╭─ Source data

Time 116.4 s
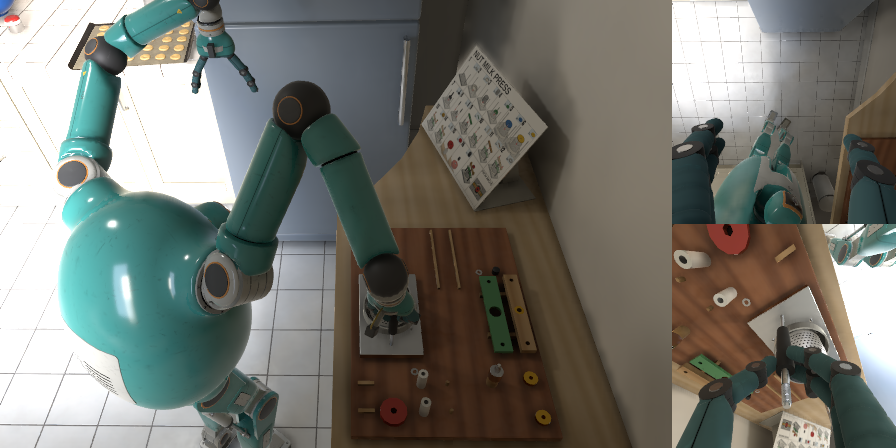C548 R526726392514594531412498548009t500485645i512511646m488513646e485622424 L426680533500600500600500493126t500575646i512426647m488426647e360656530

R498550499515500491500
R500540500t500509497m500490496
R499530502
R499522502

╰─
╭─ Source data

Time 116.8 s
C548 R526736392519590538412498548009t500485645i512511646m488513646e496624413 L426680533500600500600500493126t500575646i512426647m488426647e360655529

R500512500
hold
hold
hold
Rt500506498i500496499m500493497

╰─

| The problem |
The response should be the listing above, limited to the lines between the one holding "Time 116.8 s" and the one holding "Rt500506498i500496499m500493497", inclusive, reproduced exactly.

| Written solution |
Time 116.8 s
C548 R526736392519590538412498548009t500485645i512511646m488513646e496624413 L426680533500600500600500493126t500575646i512426647m488426647e360655529

R500512500
hold
hold
hold
Rt500506498i500496499m500493497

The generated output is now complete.